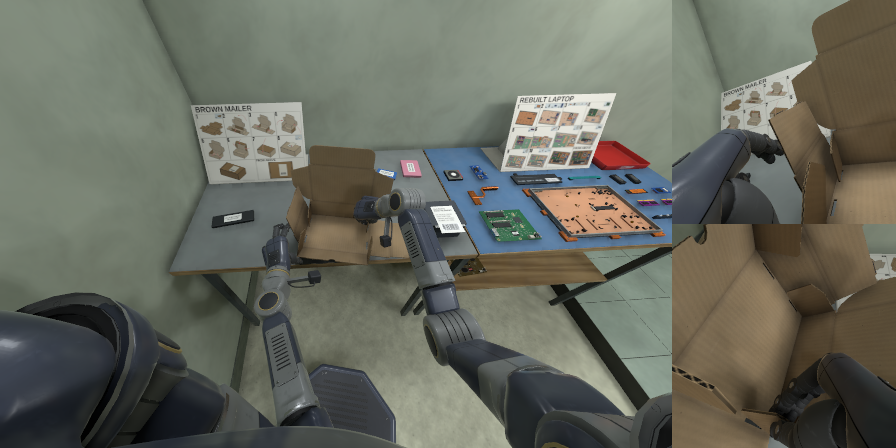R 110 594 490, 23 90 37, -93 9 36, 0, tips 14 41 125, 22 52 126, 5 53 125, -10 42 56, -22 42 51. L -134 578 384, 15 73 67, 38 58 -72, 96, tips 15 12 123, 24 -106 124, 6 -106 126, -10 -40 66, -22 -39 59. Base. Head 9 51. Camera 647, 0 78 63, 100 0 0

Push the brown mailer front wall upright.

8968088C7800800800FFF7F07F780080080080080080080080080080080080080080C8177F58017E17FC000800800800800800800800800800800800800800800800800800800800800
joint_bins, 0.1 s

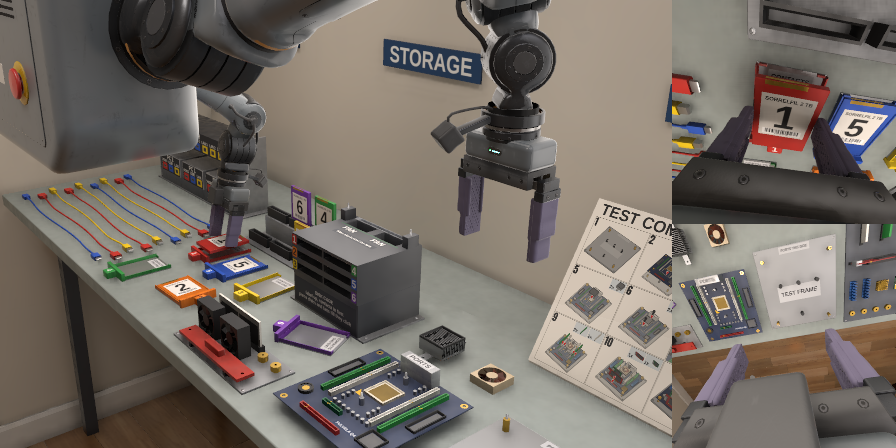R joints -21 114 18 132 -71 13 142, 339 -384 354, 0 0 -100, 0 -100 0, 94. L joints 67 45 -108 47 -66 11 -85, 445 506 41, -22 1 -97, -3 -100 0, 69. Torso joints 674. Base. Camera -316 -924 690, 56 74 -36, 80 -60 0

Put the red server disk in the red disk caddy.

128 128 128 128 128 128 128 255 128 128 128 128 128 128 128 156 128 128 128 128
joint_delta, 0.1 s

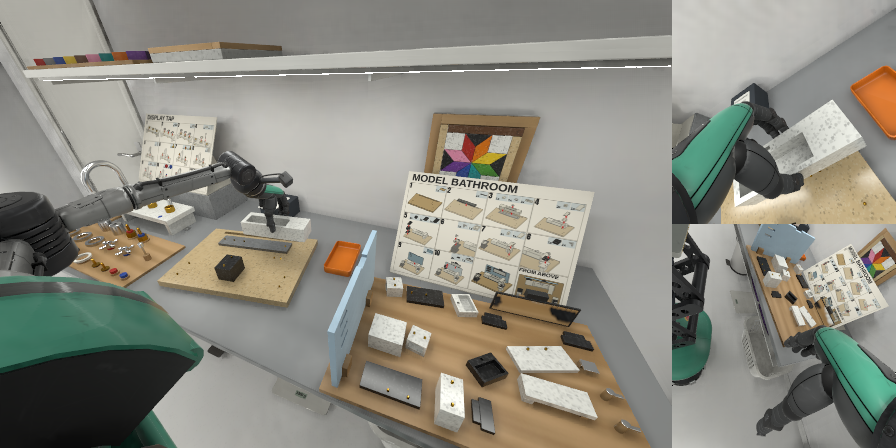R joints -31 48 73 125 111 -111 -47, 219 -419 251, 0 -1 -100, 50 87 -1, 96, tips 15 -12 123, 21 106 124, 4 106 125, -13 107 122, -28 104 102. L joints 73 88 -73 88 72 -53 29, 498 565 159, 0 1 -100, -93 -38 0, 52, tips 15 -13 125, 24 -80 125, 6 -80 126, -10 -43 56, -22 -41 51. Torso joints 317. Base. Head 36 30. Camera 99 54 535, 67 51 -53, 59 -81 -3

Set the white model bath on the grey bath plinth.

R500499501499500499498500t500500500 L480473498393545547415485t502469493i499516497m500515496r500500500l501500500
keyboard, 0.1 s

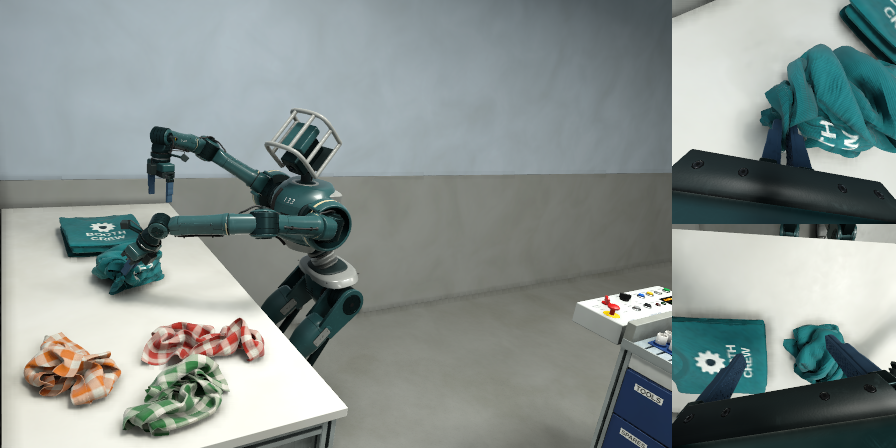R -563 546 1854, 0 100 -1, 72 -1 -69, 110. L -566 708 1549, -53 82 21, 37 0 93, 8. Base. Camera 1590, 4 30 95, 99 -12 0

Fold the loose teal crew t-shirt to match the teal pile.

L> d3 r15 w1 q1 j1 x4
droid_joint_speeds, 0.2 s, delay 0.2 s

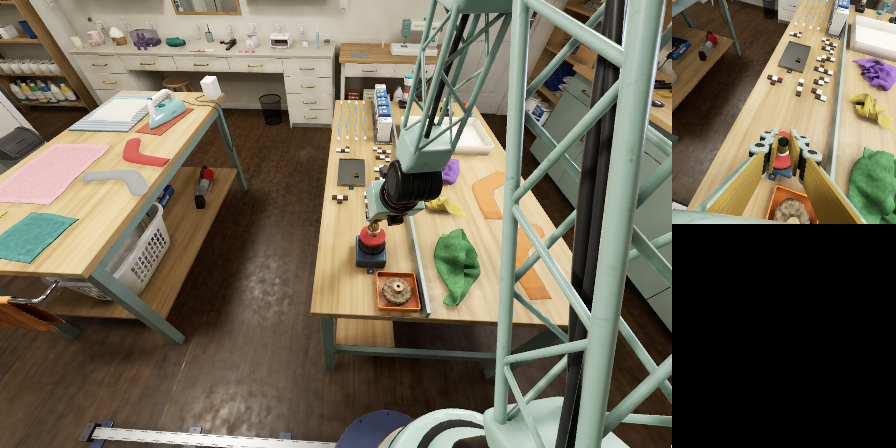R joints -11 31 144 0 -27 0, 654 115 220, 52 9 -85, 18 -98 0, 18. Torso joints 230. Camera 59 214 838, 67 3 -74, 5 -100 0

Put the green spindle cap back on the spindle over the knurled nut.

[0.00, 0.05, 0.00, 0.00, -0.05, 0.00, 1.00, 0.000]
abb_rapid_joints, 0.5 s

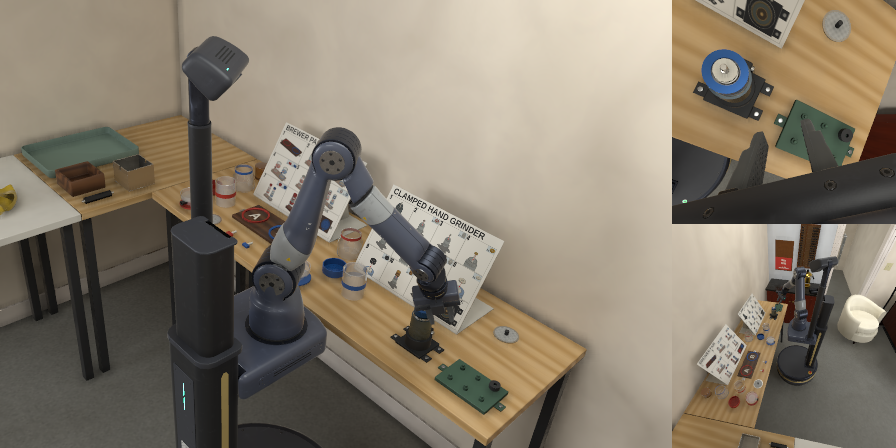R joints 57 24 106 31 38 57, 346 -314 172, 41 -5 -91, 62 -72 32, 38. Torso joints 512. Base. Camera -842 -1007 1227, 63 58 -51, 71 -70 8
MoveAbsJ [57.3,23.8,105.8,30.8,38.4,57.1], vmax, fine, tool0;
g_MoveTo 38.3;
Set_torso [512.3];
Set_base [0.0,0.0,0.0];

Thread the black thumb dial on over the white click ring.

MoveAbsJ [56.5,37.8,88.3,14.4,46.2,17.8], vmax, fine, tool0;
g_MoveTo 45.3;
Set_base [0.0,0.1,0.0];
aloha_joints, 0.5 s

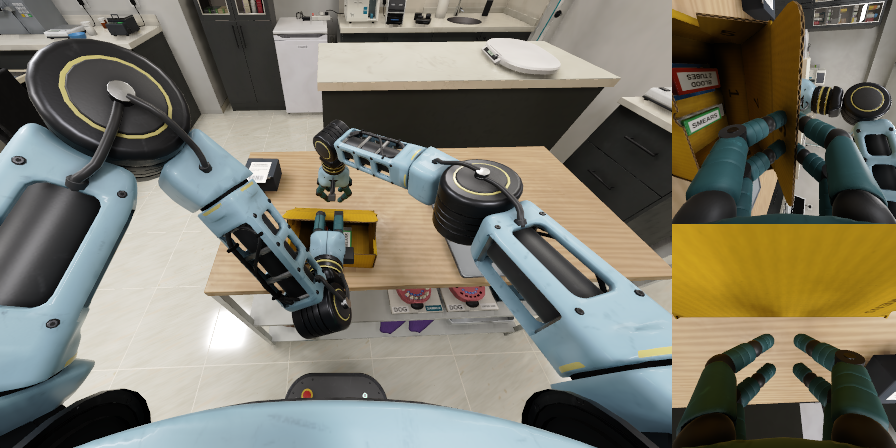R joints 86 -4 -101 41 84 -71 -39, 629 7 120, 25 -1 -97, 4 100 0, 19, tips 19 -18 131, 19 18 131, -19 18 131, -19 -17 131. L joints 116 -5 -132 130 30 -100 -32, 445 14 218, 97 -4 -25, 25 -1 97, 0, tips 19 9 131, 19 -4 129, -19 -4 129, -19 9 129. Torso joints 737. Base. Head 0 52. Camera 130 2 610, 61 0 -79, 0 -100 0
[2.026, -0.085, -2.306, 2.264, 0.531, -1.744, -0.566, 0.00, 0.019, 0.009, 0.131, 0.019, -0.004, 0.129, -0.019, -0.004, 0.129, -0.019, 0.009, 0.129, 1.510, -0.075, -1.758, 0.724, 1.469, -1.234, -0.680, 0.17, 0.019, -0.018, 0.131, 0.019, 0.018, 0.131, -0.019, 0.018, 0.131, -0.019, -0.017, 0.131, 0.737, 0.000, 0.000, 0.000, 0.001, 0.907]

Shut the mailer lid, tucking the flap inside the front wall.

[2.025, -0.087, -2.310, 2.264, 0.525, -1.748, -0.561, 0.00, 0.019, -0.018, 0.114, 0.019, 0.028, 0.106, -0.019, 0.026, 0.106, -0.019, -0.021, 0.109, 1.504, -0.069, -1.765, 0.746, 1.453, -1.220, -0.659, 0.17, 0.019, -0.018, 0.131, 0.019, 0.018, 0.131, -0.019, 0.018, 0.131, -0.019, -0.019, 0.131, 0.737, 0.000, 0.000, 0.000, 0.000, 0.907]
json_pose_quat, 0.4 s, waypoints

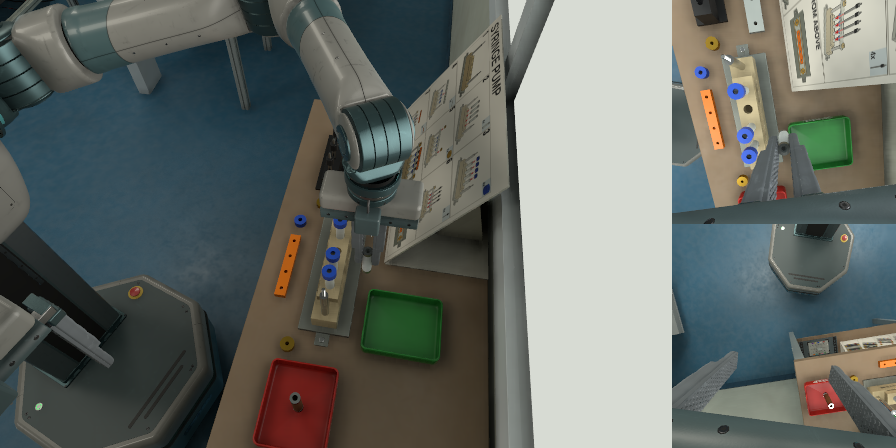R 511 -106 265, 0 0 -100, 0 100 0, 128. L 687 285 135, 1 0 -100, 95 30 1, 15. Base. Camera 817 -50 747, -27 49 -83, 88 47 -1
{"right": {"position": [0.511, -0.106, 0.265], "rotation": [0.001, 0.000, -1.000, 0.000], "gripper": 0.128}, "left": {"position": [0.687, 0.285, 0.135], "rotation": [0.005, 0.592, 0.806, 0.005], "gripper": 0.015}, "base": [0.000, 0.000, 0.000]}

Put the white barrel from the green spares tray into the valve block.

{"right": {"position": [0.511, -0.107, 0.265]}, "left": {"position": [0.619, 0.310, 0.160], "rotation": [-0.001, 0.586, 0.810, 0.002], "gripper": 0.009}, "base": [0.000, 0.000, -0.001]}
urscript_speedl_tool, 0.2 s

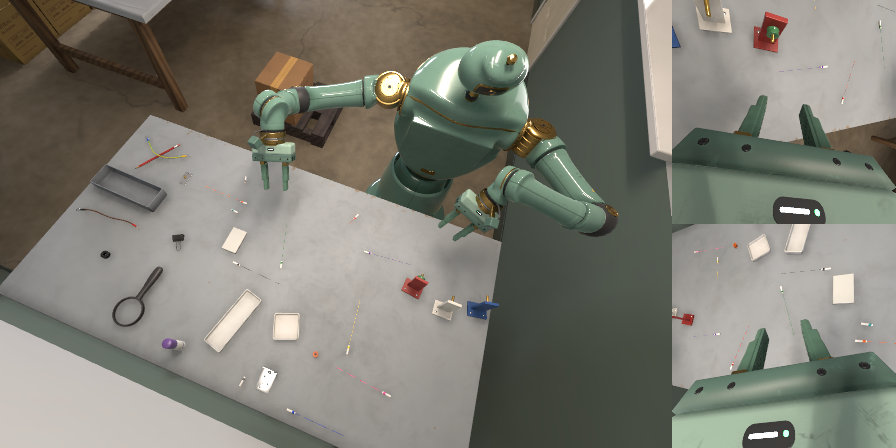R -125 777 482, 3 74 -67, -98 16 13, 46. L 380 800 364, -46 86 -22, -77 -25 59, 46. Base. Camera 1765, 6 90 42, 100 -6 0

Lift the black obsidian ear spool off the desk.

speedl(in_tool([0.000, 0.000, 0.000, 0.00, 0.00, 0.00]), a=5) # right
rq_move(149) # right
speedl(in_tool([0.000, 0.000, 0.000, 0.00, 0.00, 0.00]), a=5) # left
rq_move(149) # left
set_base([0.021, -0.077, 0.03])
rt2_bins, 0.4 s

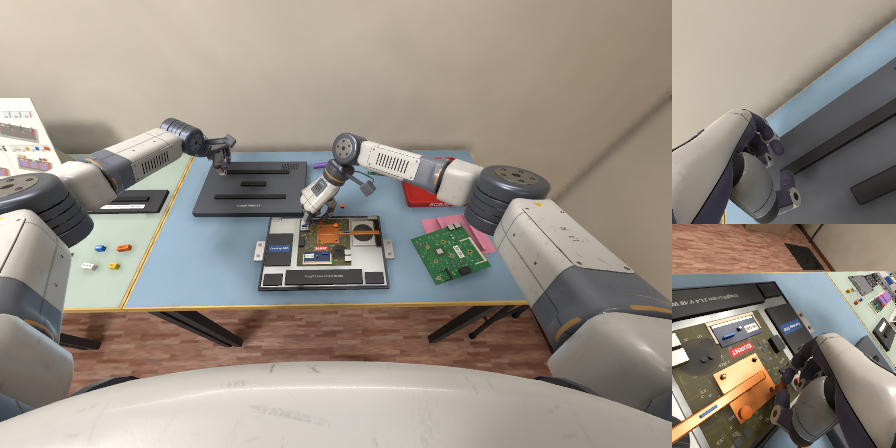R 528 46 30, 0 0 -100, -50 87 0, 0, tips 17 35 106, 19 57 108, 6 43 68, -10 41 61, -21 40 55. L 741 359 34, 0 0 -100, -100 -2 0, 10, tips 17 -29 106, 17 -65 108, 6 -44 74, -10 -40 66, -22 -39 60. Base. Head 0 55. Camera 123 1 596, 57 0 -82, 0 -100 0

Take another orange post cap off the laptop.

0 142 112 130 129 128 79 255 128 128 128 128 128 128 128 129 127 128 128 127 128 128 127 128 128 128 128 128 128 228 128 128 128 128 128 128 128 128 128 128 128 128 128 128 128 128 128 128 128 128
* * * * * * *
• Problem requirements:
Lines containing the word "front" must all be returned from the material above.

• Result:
Push the brown mailer front wall upright.
Shut the mailer lid, tucking the flap inside the front wall.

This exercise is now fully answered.